Hatfield residents are distraught at the idea you might approve this disastrous, ill-conceived and wholly inappropriate plan. As well as the multitude of technical planning reasons as to why this plan should not even be in front of you for consideration, some of which I have outlined below, you should be aware many residents feel the applicant has behaved underhandedly and failed to consult local people at every stage of this process – despite having been told to do so by the Inspector at the Planning Inquiry into the previous application by Brett Aggregates.
Further, this area has taken far more than its fair share of mineral extraction over the years, and it’s of great concern that HCC has chosen not to consider the alternatives available across the county. The council has identified two more sites in Hatfield out of three potential sites across all of Hertfordshire as being suitable for mineral extraction during its most recent draft Waste and Minerals Local Plan. How can this possibly be fair?
Among the great number of technical reasons this plan should not pass are:
Green Belt - Ellenbrook Fields provides a fragile Green Belt barrier between St Albans and Hatfield, and should be protected at all costs. Now - not in 40 years’ time. Quarrying and subsequent Green Belt destruction on this area will effectively join the towns of St Albans and Hatfield. Any application to quarry on Ellenbrook Fields will go a long way to destroying Green Belt, rather than preserving it. Furthermore, the application does nothing to demonstrate any “very special circumstances” sufficient to outweigh the harm this would cause to the Green Belt for the next four decades.

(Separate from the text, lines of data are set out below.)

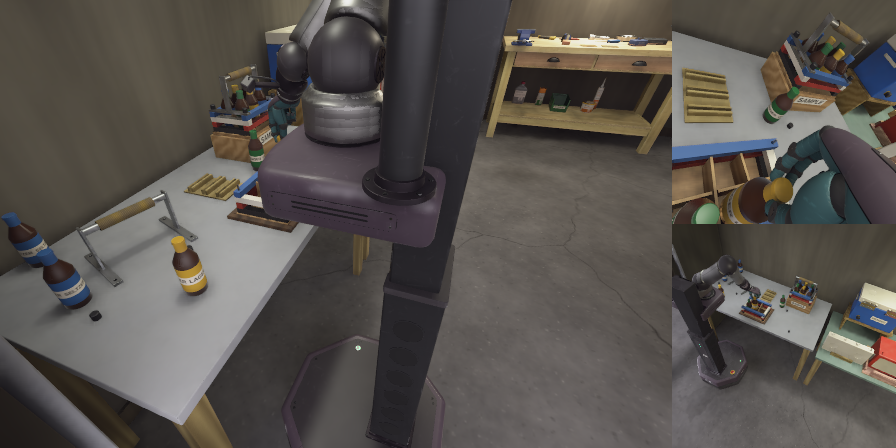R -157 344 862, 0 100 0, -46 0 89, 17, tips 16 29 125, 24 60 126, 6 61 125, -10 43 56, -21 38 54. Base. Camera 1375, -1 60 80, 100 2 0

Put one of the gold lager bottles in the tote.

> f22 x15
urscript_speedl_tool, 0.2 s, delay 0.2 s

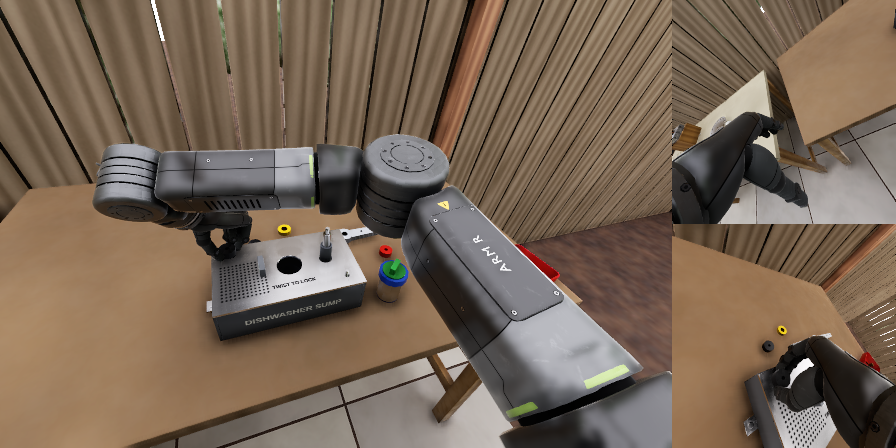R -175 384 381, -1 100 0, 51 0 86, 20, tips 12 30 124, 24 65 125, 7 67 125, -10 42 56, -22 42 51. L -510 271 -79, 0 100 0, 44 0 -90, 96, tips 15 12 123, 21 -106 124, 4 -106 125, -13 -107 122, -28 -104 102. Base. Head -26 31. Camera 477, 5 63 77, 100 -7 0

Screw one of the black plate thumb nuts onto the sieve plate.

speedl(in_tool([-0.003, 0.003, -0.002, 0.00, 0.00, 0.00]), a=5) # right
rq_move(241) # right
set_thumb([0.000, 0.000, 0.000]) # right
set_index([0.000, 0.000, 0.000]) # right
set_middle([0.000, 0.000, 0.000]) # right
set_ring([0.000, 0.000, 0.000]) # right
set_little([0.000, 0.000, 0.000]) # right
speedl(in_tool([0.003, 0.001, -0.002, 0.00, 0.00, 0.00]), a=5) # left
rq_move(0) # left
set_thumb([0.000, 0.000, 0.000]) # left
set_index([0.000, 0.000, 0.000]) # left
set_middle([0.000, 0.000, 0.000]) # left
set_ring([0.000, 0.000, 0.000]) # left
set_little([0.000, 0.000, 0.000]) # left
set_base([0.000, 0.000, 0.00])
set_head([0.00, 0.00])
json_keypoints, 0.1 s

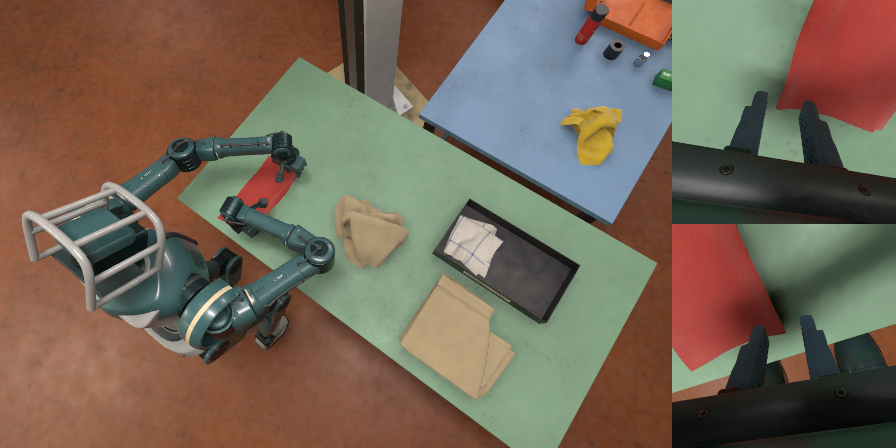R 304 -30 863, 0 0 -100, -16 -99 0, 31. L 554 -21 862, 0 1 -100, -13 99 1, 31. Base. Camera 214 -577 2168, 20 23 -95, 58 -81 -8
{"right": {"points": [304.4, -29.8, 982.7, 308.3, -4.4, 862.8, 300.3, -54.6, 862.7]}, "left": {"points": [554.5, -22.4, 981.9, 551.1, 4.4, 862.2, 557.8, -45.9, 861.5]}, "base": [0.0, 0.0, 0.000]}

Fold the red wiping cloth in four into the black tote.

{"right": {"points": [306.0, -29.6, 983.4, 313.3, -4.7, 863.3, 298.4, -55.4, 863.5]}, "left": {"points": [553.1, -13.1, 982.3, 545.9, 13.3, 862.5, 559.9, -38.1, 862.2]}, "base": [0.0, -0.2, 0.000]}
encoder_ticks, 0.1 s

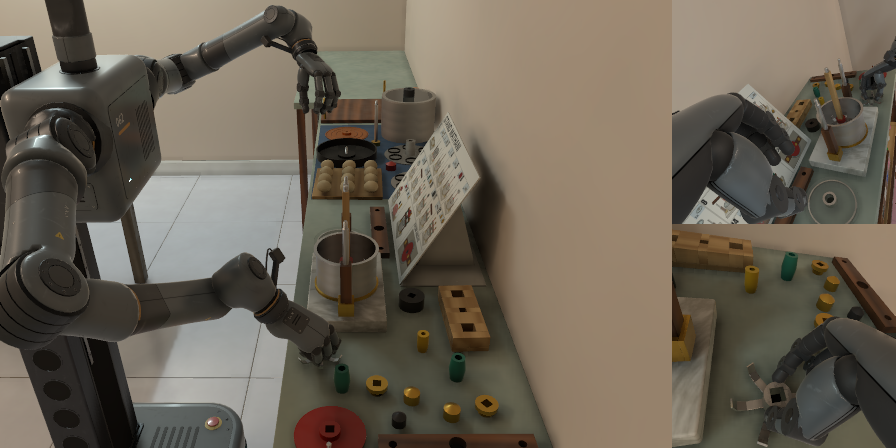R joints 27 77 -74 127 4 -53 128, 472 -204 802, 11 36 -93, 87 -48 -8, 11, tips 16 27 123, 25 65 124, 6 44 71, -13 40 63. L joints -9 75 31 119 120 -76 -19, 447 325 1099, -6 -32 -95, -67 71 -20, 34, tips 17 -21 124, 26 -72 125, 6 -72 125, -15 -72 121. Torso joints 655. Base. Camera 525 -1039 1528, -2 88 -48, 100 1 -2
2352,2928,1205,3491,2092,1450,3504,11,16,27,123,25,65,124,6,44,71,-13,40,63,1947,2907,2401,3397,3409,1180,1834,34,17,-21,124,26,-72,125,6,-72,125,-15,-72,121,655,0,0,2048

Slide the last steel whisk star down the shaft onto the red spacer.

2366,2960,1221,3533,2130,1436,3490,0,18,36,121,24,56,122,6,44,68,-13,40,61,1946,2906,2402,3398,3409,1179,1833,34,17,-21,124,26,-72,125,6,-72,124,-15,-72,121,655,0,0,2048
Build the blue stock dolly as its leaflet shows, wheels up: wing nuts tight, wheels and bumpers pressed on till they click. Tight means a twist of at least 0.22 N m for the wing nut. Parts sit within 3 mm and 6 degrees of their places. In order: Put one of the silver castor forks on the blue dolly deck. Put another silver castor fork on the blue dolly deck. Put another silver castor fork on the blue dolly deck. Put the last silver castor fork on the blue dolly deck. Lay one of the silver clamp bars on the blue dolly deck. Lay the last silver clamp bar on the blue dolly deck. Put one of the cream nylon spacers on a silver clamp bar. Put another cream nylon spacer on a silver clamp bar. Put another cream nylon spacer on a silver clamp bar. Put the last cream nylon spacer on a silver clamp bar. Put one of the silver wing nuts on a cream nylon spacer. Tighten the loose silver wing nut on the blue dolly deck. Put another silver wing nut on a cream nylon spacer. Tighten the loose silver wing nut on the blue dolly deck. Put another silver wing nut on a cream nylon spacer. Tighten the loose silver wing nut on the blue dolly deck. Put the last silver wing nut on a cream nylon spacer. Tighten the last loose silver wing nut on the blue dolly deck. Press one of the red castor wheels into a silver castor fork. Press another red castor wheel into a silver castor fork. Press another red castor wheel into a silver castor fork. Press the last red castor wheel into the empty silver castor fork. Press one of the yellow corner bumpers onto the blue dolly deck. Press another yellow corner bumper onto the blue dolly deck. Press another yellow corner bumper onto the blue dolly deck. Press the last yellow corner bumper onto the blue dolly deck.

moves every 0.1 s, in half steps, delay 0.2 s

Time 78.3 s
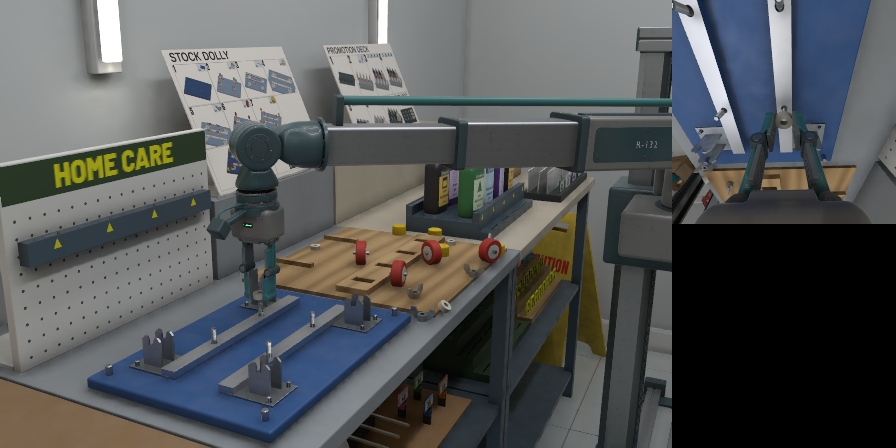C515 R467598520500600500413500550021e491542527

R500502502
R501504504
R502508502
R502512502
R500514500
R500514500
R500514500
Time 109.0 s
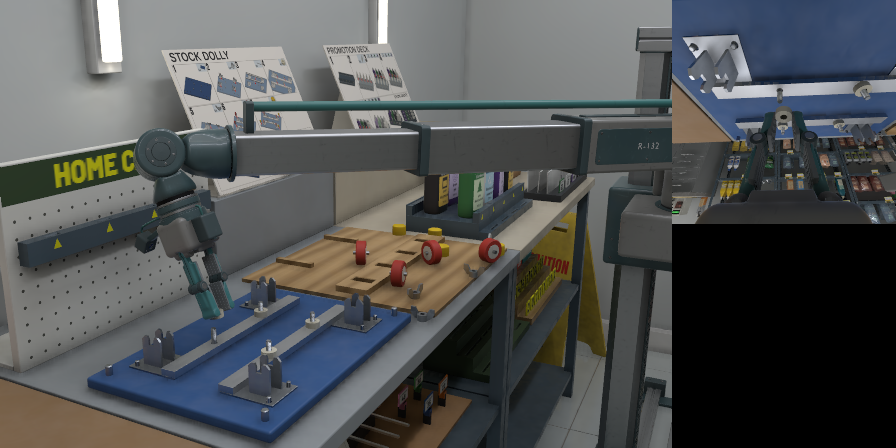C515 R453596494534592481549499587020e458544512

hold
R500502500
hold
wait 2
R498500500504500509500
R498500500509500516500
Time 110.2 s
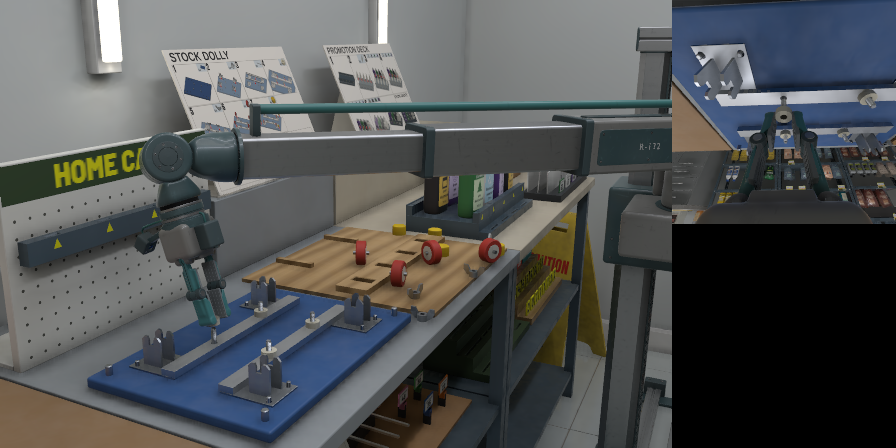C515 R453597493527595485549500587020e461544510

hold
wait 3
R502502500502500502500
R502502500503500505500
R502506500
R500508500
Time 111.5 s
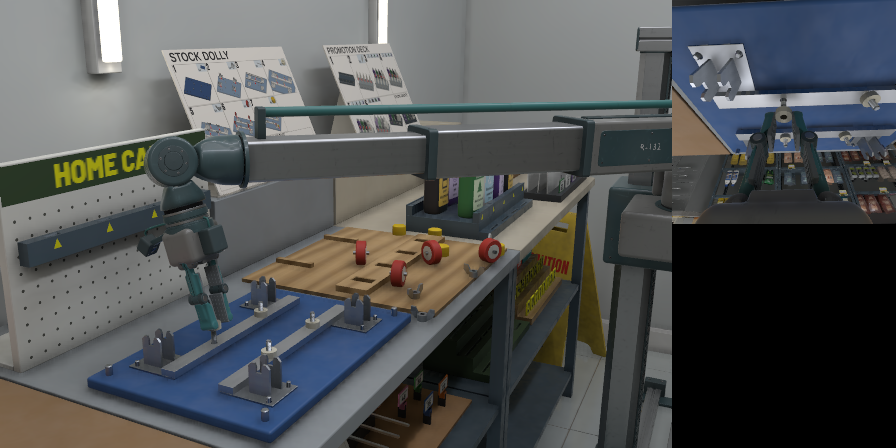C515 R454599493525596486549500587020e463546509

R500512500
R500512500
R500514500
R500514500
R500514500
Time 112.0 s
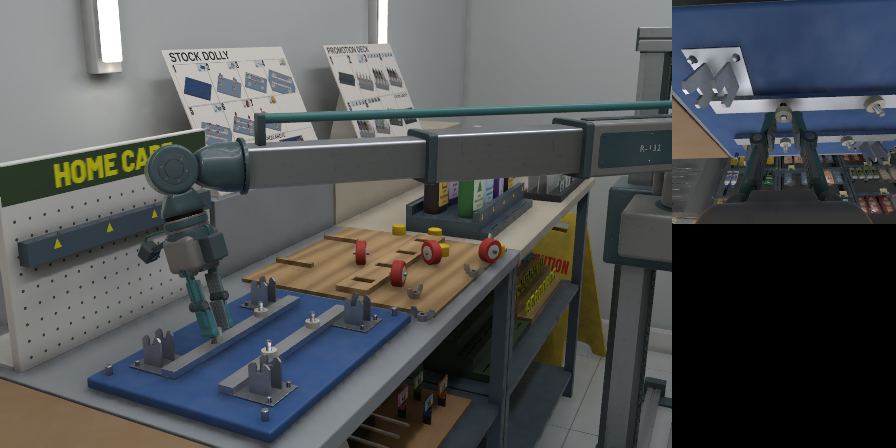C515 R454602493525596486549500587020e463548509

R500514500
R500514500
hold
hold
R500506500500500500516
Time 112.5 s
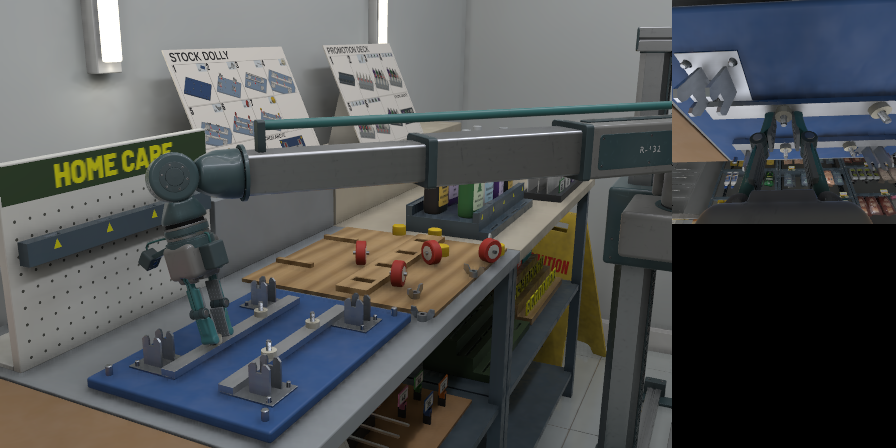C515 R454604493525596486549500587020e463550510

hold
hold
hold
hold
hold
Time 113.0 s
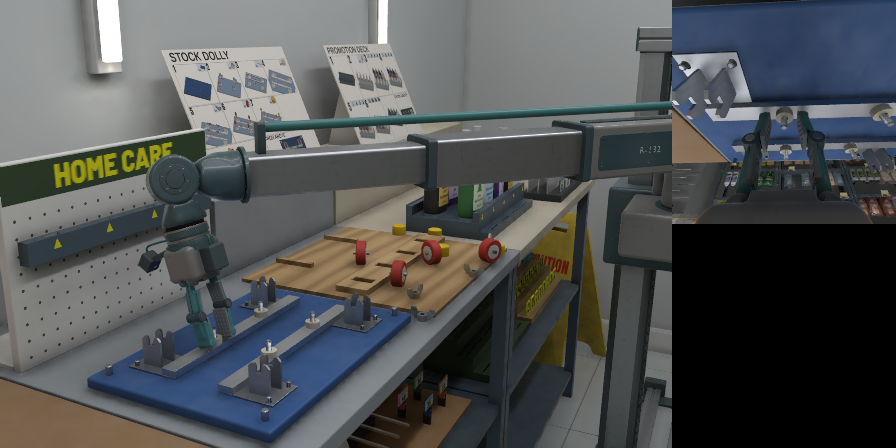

The Bromate Plume - The proposed site sits close to the largest known bromate contamination in Western Europe. Quarry working in the lower mineral horizon risks drawing in bromate contaminated water into the site and contaminating clean water in the upper aquifer. The risk this poses to the public water supply and potentially public health is, obviously, massively significant. The negligible change made in stand-off distance in the latest application completely and utterly fails to
address or mitigate the spread of the Bromate Plume. It should be noted that any remediation work that has been carried out to try and remove bromate that has already leaked into our water sources remains unsuccessful, despite years of attempted dilution and millions of litres of wasted water.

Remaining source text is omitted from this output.